Quand le manga revisite les grands classiques de la littérature.

Je me suis laissée tenter par deux œuvres de Jane Austen de la collection « Les classiques en manga » :
– Emma
– Raison et sentiments

N’ayant pas lu les œuvres originaux, il m’est difficile de juger la pertinence des choix des dessinateurs, mais pour avoir vu le film tiré de « Raison et sentiments », je peux dire que la version manga est assez fidèle.

Je ne commenterai pas les œuvres de Jane Austen. On aime ou on n’aime pas. Ce n’est d’ailleurs pas le but de mon article.

Ce que j’ai pensé de ces deux mangas.

Il est toujours intéressant de lire des livres japonais. Ils nous apprennent beaucoup sur les us et coutumes de ce pays si différent du nôtre.
Pour le coup, pas de dépaysement ici, même si ce n’est pas notre époque. Normal, il aurait été étrange de voir les gens manger des sushis dans une Angleterre du XIXᵉ siècle.

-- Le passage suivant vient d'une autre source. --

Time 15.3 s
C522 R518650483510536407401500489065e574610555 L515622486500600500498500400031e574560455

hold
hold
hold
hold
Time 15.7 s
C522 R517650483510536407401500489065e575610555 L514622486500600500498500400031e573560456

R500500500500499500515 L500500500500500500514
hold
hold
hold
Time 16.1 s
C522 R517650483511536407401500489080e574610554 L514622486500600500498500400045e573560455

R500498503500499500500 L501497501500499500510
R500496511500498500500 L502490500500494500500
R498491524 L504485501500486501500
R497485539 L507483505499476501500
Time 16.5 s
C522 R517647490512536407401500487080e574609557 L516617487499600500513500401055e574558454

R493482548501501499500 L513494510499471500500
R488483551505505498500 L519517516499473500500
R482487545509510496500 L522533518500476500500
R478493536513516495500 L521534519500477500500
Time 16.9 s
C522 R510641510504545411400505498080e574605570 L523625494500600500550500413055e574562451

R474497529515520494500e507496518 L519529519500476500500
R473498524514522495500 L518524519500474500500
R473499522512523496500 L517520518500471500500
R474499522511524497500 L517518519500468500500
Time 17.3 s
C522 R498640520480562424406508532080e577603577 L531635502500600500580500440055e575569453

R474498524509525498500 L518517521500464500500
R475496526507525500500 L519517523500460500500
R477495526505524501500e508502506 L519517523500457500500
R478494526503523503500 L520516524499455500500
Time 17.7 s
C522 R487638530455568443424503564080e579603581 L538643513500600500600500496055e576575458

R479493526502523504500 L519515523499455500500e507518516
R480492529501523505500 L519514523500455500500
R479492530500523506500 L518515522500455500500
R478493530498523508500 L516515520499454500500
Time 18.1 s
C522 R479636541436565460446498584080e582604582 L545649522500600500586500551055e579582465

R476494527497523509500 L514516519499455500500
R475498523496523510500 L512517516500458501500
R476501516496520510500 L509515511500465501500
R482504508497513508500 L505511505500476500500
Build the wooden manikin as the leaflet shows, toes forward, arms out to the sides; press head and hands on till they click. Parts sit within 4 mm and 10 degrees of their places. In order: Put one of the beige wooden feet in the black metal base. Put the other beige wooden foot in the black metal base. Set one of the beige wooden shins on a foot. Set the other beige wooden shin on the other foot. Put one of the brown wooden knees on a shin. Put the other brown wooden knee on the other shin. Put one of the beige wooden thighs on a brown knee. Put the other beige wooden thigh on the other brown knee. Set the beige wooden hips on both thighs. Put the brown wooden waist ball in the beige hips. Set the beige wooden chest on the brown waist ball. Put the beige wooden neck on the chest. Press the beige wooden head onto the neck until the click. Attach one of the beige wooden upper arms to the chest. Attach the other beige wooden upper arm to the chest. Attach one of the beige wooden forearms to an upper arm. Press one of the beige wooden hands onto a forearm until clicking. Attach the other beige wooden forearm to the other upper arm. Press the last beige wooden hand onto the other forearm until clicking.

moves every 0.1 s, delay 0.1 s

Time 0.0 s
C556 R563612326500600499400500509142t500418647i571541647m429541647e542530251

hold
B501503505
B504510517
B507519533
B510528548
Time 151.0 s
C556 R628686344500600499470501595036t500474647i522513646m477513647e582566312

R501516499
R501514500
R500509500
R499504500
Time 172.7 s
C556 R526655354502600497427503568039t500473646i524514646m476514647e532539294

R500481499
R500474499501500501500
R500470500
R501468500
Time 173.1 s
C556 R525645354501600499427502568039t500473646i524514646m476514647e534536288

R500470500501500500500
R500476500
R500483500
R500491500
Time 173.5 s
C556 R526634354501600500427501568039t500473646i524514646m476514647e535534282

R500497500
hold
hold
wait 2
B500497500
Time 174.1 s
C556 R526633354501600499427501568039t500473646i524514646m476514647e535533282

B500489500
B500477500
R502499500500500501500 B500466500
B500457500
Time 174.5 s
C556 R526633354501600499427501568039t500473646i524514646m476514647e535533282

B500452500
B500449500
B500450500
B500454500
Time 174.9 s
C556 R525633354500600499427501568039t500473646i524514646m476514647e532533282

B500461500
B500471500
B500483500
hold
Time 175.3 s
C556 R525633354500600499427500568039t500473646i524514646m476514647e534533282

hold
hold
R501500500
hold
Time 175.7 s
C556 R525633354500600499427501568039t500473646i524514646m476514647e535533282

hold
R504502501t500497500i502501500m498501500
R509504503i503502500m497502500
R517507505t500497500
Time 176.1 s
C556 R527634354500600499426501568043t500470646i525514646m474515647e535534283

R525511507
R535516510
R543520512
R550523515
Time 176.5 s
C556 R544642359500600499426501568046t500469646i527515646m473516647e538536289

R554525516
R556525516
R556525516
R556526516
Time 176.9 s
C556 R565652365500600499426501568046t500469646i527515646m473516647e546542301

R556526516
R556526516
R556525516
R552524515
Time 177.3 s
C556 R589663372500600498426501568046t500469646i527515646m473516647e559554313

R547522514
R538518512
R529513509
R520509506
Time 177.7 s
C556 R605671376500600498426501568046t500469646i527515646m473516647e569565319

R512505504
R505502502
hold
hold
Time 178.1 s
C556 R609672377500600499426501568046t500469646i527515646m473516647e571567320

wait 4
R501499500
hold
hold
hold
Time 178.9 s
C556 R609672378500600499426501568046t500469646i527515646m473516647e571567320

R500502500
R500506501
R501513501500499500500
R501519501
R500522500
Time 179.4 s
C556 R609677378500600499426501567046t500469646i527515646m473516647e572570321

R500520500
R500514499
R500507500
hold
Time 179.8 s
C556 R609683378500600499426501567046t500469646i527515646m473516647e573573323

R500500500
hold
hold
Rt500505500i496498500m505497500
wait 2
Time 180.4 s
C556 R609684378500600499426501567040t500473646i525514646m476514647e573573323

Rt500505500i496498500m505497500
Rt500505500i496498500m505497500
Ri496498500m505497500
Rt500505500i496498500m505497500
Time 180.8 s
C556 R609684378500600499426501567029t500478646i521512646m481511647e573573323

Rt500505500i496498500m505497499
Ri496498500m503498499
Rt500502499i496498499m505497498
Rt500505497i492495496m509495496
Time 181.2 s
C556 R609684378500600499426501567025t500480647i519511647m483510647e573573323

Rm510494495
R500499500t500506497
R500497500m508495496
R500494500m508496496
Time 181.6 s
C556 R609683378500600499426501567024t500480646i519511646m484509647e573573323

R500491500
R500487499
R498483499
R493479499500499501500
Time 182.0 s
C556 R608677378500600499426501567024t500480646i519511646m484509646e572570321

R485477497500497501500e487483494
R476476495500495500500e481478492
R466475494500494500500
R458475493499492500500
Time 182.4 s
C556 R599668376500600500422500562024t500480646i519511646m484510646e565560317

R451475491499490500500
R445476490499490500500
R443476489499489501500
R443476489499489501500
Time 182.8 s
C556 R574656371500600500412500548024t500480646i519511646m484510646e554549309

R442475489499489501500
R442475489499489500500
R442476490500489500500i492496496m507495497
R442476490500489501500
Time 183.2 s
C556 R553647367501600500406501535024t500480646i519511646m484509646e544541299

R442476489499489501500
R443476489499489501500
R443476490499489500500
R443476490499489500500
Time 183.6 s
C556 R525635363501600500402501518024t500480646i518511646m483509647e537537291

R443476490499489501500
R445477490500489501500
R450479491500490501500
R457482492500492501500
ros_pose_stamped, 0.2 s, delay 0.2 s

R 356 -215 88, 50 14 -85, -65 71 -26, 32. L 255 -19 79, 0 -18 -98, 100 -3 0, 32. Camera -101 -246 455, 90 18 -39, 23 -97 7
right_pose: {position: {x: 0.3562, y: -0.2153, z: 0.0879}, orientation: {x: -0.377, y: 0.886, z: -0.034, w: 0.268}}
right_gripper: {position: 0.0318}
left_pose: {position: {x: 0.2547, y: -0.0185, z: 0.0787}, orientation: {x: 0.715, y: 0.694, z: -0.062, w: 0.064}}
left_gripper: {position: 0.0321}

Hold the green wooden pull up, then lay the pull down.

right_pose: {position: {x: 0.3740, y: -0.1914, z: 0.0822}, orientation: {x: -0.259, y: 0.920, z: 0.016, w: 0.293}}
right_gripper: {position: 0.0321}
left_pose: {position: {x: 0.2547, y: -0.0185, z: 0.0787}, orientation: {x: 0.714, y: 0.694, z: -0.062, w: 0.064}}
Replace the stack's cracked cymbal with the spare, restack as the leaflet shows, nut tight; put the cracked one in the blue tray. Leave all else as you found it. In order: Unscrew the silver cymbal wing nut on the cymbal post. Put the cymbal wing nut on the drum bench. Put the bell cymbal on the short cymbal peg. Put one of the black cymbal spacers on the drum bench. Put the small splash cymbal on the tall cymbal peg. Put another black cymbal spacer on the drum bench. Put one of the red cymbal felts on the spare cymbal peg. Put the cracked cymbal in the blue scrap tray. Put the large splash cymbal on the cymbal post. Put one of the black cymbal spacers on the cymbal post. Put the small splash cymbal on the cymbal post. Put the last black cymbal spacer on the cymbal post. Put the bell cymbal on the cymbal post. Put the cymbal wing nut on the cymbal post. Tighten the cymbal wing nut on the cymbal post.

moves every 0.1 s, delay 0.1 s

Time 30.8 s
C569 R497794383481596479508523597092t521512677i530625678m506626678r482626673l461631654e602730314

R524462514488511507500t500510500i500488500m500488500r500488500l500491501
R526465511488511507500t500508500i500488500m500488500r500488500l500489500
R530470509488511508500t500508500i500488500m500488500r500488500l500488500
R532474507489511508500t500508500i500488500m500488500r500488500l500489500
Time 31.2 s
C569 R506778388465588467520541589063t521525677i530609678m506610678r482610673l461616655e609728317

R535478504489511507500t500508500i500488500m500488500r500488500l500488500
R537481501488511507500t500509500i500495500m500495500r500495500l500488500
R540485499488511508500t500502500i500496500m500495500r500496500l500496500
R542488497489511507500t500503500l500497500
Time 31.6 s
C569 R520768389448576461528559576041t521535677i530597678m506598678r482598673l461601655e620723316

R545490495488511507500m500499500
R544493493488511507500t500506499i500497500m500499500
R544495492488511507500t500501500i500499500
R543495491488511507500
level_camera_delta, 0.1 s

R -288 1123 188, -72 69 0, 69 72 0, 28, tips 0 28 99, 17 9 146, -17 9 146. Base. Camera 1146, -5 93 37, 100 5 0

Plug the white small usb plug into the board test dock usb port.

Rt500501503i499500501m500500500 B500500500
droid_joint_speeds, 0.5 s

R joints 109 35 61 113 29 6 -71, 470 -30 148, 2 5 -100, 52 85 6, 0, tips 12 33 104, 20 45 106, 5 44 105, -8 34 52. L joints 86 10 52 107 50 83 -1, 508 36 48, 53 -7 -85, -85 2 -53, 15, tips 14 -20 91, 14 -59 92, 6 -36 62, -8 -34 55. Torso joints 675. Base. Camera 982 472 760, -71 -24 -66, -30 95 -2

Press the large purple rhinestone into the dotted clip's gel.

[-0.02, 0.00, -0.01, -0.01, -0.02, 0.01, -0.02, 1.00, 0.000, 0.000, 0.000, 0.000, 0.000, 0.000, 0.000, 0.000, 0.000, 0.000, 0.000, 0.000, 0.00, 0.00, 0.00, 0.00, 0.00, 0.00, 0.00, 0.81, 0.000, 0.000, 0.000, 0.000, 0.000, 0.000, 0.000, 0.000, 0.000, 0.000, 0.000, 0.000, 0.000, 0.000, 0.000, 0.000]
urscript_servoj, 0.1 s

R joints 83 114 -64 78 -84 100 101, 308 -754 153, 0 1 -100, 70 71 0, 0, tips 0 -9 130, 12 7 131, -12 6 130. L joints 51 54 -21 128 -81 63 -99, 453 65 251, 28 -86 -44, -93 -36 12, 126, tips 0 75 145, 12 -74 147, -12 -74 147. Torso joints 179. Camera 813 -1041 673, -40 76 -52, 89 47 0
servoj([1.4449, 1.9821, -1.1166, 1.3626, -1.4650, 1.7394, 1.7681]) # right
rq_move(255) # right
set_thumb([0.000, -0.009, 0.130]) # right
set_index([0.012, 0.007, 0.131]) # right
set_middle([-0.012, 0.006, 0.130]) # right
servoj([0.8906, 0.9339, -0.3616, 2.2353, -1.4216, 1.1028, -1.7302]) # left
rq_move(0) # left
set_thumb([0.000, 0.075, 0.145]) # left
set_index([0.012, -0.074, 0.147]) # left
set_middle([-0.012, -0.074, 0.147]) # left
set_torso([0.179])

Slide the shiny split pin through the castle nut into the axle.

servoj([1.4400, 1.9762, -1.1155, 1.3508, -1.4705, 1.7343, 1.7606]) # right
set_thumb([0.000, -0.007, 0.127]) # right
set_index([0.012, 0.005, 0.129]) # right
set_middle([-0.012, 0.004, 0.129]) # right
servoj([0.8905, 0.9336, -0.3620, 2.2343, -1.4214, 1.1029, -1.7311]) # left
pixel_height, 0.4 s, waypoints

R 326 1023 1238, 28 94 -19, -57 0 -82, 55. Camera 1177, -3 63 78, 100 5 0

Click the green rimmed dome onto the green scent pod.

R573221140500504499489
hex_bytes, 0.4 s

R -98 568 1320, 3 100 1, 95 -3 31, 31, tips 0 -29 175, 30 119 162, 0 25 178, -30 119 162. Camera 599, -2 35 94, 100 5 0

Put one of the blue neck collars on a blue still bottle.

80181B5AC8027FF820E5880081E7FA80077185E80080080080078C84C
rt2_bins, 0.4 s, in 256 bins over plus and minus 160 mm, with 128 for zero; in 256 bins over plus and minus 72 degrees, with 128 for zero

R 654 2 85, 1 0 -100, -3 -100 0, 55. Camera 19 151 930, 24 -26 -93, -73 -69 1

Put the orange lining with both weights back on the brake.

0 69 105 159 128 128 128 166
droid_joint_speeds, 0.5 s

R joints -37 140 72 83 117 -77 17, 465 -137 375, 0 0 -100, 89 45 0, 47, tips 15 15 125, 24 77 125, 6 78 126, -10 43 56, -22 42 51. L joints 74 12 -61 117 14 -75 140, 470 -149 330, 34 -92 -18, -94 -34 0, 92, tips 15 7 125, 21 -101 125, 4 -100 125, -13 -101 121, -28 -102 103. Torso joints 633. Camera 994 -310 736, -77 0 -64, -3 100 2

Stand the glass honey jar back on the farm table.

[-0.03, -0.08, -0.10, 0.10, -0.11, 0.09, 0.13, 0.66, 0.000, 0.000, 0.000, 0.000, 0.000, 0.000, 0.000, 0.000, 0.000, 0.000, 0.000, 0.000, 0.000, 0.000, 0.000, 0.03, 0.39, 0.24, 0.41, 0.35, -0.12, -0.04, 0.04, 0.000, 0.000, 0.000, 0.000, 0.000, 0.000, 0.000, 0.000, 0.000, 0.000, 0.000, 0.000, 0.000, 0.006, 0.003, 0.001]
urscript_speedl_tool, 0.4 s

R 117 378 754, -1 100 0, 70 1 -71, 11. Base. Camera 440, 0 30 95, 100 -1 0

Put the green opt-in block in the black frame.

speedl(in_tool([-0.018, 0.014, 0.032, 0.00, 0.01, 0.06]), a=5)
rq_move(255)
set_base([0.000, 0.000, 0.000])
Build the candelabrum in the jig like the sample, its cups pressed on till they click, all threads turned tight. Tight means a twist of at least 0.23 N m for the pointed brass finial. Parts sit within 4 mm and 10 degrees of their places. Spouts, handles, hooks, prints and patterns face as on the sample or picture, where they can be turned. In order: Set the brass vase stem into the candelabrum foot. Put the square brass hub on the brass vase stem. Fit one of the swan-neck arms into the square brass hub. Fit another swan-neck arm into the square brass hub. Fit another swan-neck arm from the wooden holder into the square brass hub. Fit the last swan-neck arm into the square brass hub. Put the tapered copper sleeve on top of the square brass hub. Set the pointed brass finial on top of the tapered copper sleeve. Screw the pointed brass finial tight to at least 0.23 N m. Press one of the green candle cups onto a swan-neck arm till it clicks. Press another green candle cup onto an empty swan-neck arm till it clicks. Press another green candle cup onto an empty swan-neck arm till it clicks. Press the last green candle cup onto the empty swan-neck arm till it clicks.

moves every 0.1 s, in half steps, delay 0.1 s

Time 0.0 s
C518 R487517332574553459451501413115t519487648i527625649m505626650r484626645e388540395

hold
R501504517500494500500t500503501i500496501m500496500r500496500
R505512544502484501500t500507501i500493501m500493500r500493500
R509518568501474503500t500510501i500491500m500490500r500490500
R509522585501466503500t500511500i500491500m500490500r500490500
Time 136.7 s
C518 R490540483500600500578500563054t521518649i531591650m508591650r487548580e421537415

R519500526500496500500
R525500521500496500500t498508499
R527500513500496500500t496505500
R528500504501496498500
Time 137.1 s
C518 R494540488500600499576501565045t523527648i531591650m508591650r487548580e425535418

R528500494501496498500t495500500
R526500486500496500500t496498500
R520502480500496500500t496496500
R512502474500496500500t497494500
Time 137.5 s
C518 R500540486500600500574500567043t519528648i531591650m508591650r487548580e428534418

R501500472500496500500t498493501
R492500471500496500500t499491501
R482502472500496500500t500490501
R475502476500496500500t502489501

Les personnages sont dessinés avec les codes du manga. Et là pour le coup, une adaptation du style était à propos. Les hommes y sont fins, longilignes. Les femmes sont toutes sur le même moule, belles et rachitiques. A part pour quelques rares personnages facilement reconnaissables, mais pas vraiment principaux dans l’histoire, j’ai trouvé que cela manquait d’imagination. D’autant que l’histoire était toute prête. Heureusement que les visages et les chevelures sont bien marqués.
De plus, bien que les deux histoires que j’ai choisies représentent des individus de la bourgeoisie, tout ce petit monde est bien maigrelet, voire d’une grande maigreur. Les seuls hommes bien bâtis (pas obèses, non plus) sont un vieux et un paysan.

Ce qui m’a surprise et beaucoup dérangée, le dessinateur a la fâcheuse habitude de faire pleurer ses personnages, homme ou femme, pour un oui, pour un non. Ça verse sa petite larme de joie, une autre quand ils ont de la peine, une autre encore pour … Enfin, ils sont presque toujours en train de chialer.

Amis Japonais, les Anglais sont connus pour leur flegme légendaire. Je ne pense pas qu’un colonel de ce pays s’agripperait aux rideaux durant un bal, en déballant sa vie comme si de rien était à une femme, presque une inconnue, et tout cela en pleurant.

J’ai apprécié qu’il n’y ait pas d’annotations intempestives pour les bruitages qui envahissent souvent les cases. Le roman devant tenir en un tome, je suppose qu’il n’y avait pas besoin de faire du remplissage. D’autant que ces deux histoires sont denses. L’adaptation ne m’a pas déplu.

Je m’attendais à un manga, j’ai eu un manga.